3)      Consider whether the narrative holds into the future:  Our desire to weave simple, intuitive and optically powerful explanations often means that we assume the performance trend will continue provided the narrative explanation holds.  If emerging markets grow faster than developed markets their equity markets will continue to outperform, if rates stay low quality will outperform value etc…

We create a compelling narrative to justify why past performance has been particularly strong or weak.  We then use that same narrative to predict its continuation.

The problem with extrapolation

Investors can and do make money from the propensity of other investors to extrapolate, but whilst it creates opportunities; it also causes a host of problems:

–         Extrapolation is an exercise in simple forecasting:    Our explanation for what happened in the past quickly becomes our prediction for the future.  This is dangerous because we cannot accurately explain the past let alone predict the future.  Even in the event that we are correct in our diagnosis of the drivers of previous returns; it is unlikely that they will persist unchecked.

–          We often imply structural changes when extrapolating:  Although much market behaviour is inherently cyclical, when we extrapolate it often tends toward being a structural pronouncement.  Things are either in a new paradigm or dead, rather than be in some form of natural cyclical decline or boom.  This is because when we extrapolate we do so in perpetual terms – this will continue indefinitely.

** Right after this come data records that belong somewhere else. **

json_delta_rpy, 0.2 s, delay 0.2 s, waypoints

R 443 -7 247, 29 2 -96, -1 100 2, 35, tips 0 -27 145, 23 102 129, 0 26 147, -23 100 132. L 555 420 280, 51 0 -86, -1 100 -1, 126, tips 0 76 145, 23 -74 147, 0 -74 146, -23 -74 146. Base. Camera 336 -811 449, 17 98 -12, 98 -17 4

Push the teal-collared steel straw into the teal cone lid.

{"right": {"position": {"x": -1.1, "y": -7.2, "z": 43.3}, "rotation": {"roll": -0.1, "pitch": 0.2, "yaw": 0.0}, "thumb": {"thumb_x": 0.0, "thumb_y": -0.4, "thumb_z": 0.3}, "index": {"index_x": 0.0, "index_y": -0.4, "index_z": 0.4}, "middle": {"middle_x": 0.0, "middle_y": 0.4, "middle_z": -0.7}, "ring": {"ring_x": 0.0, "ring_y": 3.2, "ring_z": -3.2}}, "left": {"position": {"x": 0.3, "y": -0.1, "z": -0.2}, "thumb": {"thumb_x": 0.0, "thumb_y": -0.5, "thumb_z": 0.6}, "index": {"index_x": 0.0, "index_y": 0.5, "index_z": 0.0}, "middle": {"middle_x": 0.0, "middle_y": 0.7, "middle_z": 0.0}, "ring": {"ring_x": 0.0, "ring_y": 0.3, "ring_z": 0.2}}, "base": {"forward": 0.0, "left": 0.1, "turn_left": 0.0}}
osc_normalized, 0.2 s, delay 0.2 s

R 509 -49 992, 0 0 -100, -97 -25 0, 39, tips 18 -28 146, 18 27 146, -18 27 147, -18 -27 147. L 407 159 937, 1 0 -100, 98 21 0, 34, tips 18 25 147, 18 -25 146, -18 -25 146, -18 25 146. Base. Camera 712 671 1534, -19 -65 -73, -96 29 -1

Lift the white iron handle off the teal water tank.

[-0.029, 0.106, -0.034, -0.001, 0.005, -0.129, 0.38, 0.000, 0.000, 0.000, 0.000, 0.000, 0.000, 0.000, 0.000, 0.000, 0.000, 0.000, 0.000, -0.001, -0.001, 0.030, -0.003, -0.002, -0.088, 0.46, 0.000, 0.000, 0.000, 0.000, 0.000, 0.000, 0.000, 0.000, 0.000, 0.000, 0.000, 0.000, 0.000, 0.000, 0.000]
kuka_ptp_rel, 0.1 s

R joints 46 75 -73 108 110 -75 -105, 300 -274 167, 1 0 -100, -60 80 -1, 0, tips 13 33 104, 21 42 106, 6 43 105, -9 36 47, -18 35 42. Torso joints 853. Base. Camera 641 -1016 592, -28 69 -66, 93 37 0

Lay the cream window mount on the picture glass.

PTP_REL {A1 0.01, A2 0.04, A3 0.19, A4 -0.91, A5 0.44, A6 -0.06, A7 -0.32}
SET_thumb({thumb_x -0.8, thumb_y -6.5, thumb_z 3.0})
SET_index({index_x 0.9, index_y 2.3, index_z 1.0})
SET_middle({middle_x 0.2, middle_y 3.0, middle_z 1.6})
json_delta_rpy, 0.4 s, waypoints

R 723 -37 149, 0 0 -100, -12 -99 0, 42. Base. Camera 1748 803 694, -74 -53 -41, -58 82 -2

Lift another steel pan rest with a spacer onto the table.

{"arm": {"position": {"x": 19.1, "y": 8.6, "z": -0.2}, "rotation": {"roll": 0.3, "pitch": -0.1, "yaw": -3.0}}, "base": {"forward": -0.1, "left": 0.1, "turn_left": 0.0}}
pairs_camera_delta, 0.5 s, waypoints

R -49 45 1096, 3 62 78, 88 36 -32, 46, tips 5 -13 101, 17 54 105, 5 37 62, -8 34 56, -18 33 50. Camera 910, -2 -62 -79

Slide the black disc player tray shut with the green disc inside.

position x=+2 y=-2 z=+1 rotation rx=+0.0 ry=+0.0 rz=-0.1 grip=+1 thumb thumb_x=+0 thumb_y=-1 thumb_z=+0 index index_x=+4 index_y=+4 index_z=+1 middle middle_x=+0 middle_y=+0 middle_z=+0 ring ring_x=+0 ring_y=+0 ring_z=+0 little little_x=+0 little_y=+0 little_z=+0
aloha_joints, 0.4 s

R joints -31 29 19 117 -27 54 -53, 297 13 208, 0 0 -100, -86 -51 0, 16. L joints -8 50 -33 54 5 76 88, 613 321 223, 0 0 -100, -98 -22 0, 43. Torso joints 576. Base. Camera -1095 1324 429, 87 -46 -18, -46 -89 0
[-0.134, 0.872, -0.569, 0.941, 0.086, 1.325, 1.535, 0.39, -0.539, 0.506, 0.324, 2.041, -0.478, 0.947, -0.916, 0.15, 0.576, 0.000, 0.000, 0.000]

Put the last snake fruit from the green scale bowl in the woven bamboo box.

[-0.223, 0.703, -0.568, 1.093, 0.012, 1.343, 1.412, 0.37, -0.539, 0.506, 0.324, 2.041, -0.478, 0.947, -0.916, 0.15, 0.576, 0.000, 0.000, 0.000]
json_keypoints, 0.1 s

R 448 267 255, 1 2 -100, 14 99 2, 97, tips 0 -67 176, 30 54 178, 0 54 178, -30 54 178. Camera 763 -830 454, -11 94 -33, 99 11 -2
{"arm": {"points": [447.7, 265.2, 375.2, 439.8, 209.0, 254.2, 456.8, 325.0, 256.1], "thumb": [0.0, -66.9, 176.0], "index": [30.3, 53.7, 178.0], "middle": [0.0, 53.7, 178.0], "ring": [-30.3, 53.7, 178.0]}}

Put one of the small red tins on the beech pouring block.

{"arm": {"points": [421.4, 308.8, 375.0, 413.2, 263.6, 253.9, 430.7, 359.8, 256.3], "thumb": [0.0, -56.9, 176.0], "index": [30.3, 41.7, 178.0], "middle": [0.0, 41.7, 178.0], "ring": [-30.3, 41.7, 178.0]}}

–          Stories are often wrong and missing key variables:  The narratives we utilise are almost always too simplistic to be meaningful or even close to comprehensive.  Sometimes they are entirely wrong.  Yet when it comes to stories it is not the validity that matters but the coherence.  There will be some occasions in financial markets when Occam’s razor does apply – and a simple explanation does fit – but it has to be supported by robust evidence, not just be a convincing yarn.

–          Extrapolation can leave us concentrated and overconfident: The longer a performance trend persists and the more investors participate, the more the underpinning narrative is bolstered.  Our growing assurance can leave us unable to see any other environment prevailing; indeed, doing anything but following the dominant trend probably comes at a cost.  It is at these times when we are most vulnerable to abandoning sensible investment disciplines such as diversification.  After all, the more certain you are about the future, the less you need to diversify.

Extrapolation is simple.  If something has worked well in the past you don’t have to expend any energy explaining why it will work in the future – the evidence is in front of you.  It is easy to convince yourself and it is easy to sell to other people (try marketing an investment strategy that hasn’t worked for the last five years).  As investors we use it persistently; whether it is thinking about asset class returns, building a portfolio or selecting active managers.

Extrapolation can be effective.  Performance trends in markets can and do persist for prolonged periods.  Yet exploiting these trends is more about understanding the behaviour of other investors (the Keynesian beauty contest), than it is ‘knowing’ the fundamental drivers of market performance (past or future) or telling an accurate story.

The central problem with our tendency to extrapolate is that when we do so we are implicitly making unjustifiable assumptions about financial markets: that they are predictable, that there are simple explanations and that things won’t change.  Holding such beliefs rarely ends well.   Yet despite the pitfalls when performance and narrative align it is hard to imagine that the prevailing trend will ever cease.